O estudo do vocabulário por meio da analogia está de certo modo preenchido com o livro, que publiquei há pouco tempo sob o título Vocabulário Analógico. Representa ele apenas um subsídio para a elaboração do Dicionário Analógico da Língua Portuguesa, obra justamente reclamada pelo nosso idioma. Outro, que disponha de mais tempo e de maior competência do que eu, realizará algum dia trabalho de tão evidente utilidade.
É deveras estranhável que até hoje tenham as gramáticas menosprezado a composição para a qual não dão entrada em seu texto, quando ela constitui o fim imediato do estudo da língua. Ora, a gramática há de pôr em realce o seu objetivo, que consiste em ensinar a escrever e a falar bem, e daí o dever de metodizar os exercícios de composição, incluindo-se em seu texto. Tal a inovação que adotei.
Tratando da análise, este dicionário coloca a cláusula em seu lugar próprio, como expressão de idéia, e não como proposição, de que ela apenas possui a forma. Assim considerada a cláusula, o período será simples ou composto, não havendo motivo para classificá-lo como complexo. Se a proposição Estimo a tua felicidade forma período simples, também formará período simples a proposição Estimo que sejas feliz, por isso que ambas expressam um só pensamento. Este e outros pontos, elucidados pelo sentido, tornam racional e atraente o ensino da análise.
A leitura metódica de obras literárias ainda não faz parte obrigatória do curso da língua vernácula. Adota-se geralmente a seleta, que de qualquer modo é uma obra fragmentária sem completo valor literário. Por esta forma deixa-se a bel-prazer dos alunos uma das partes essenciais do estudo, e eles ou não se dedicam à leitura ou não aprendem a fazê-la frutiferamente. A biblioteca literária, que se recomenda, introduz no ensino de nossa língua a leitura metódica.
Sem desairar das outras partes, esse léxico ocupa-se amplamente da morfologia e da sintaxe. A copiosa exemplificação, que acompanha o estudo da morfologia, basta para torná-lo verdadeiramente proveitoso. Os fatos sintáticos são tratados com a máxima amplitude e completam-se com uma grande série de particularidades, entre as quais merece especial atenção o uso do infinito.
A língua portuguesa está emancipada.
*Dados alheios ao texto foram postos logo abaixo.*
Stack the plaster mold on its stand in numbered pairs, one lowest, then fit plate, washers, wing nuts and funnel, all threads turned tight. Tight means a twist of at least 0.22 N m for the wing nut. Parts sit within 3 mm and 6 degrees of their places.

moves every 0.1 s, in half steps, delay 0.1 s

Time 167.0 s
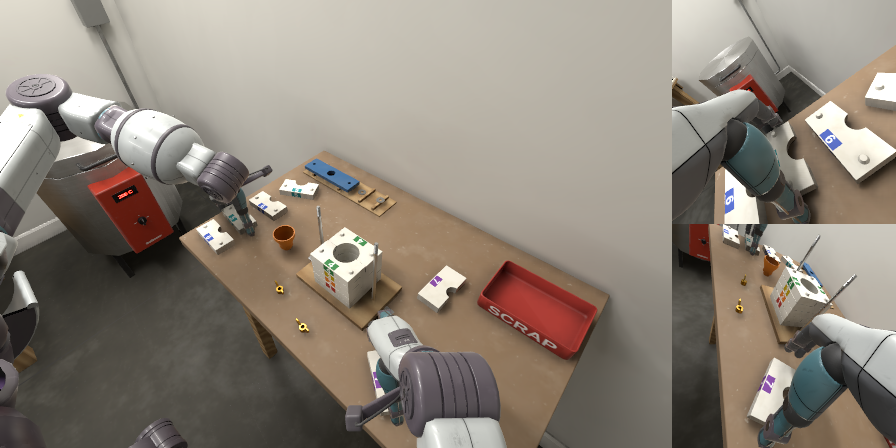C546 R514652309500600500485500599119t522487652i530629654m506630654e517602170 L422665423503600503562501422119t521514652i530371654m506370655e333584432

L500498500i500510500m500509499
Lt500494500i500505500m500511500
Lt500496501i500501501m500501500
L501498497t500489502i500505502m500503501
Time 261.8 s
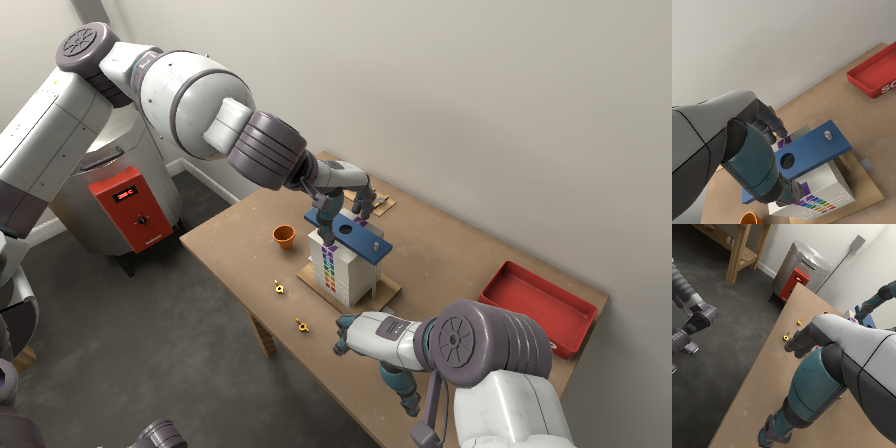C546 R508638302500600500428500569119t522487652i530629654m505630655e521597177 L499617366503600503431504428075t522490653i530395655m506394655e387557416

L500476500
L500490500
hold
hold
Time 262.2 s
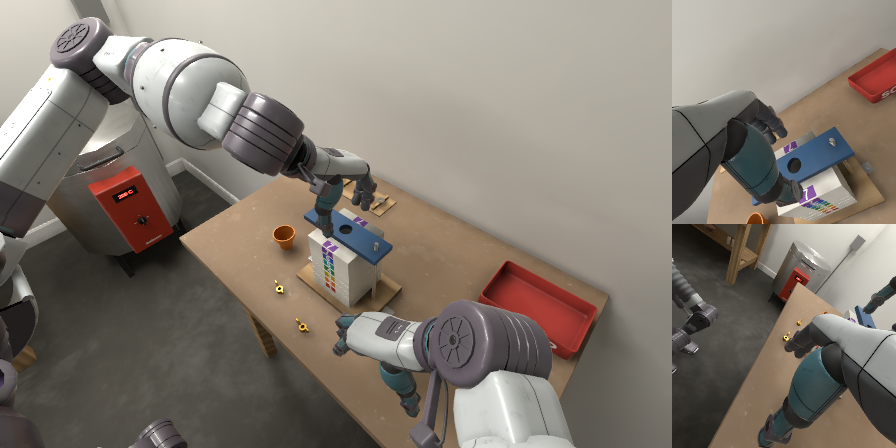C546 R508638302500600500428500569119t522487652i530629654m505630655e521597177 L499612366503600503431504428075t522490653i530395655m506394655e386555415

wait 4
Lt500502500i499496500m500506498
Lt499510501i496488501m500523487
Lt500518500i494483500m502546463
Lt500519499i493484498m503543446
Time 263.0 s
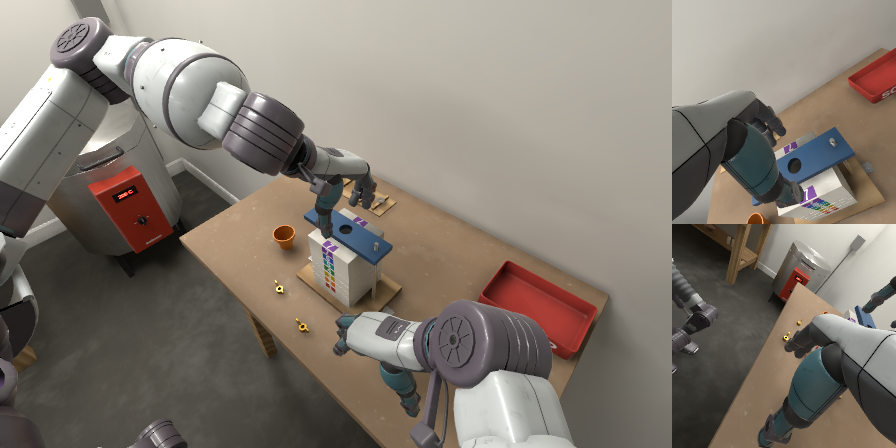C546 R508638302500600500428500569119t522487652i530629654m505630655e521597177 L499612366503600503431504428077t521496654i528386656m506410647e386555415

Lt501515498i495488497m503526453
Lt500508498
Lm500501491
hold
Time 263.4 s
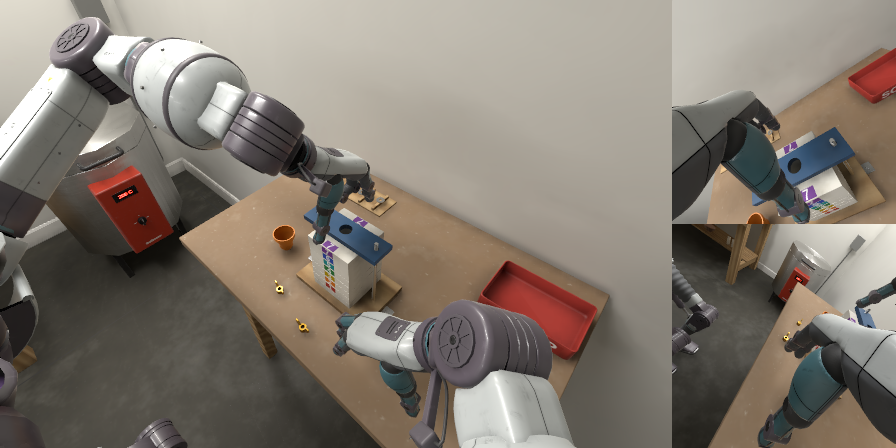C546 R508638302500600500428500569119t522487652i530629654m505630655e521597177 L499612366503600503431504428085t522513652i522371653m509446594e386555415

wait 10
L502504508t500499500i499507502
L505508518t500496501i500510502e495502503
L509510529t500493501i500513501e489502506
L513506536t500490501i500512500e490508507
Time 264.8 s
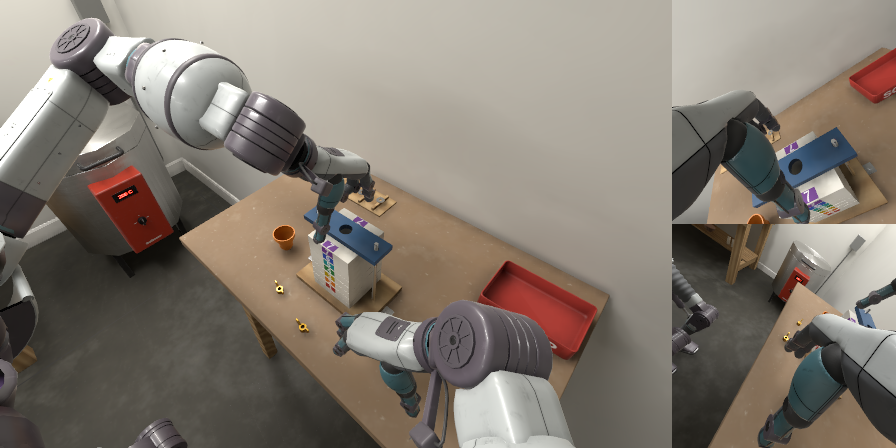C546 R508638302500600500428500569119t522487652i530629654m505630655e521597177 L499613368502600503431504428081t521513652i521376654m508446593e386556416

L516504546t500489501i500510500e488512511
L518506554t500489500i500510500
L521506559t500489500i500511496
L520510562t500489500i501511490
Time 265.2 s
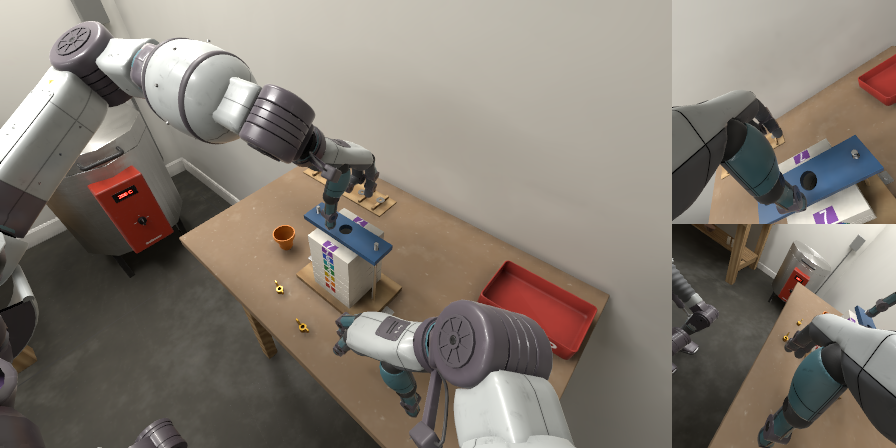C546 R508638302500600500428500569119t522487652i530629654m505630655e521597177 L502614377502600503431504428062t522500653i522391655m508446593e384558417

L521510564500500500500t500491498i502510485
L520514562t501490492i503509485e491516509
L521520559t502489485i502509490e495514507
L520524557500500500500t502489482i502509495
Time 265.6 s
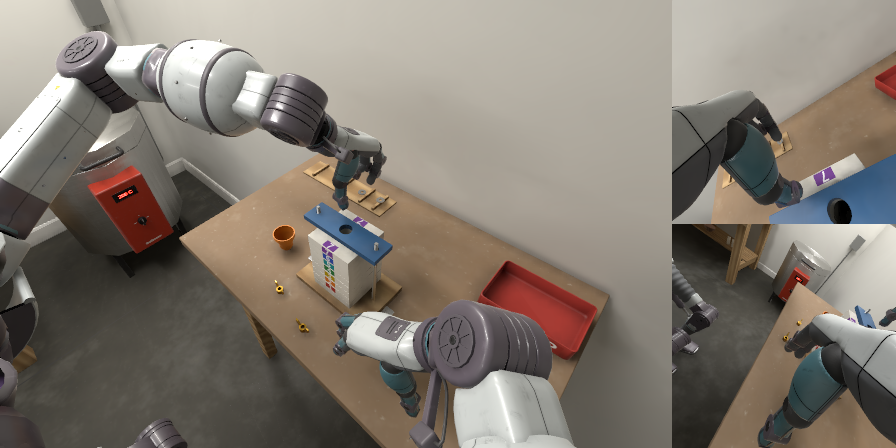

Seu conhecimento não requer o uso do latim. O ensino do vernáculo deve cingir-se à gramática expositiva. Lendo, analisando e compondo durante todo o curso, sob a direção do professor, independentemente do latim, conseguirá a classe falar e escrever com facilidade e correção a língua pátria. De outra sorte, ainda que estude a gramática histórica, não poderá manejar bem a língua aquele que concluiu o curso sem haver compulsado um certo número de boas obras literárias, sem ter feito muitos exercícios de composição, sem estar habilitado na análise.
E a gramática histórica, objetar-se-á. Semelhante estudo deverá fazer parte de um curso superior de letras, cuja criação está sendo exigida pelos créditos da cultura nacional. Freqüentando esse curso depois de haver passado pelo ensino secundário, o aluno estará preparado para compreender o estudo histórico-comparativo da língua vernácula.
Em uma das críticas a meu compêndio, encontra-se o seguinte: "O livro tem um caráter muito de gramática e de guia pedagógico, que lhe desconcerta a estrutura." Basta 1er o meu trabalho com ánimo desprevenido para reconhecer a exageração de tal afirmativa.
A gramática é realmente moldada nos princípios pedagógicos, mas, daí a ser um guia pedagógico vai grande diferença. O método, as classificações, a exemplificação, tudo isso não se adstringe ao fim imediato que reside no conhecimento da língua, mas
visou igualmente ao bom uso desse conhecimento para o bem da sociedade. A pedagogia, que é a teoria da educação, não pode desconcertar a estrutura de uma
gramática, porque esta deve ser um meio educacional. Um dos mais notáveis pedagogis-tas enunciou este conceito: "Não posso fazer idéia da educação sem instrução ;e, inversamente, não reconheço instrução que não seja educativa."
A gramática é instrução, e como tal é um meio educativo para a vida social, a qual não se resume no apuro das expressões, mas principalmente na execução do trabalho e na realização do dever.
Consideramos a gramática não só como a arte de ensinar a língua, senão também como a arte de pensar. Pensar melhor para melhor servir à sociedade.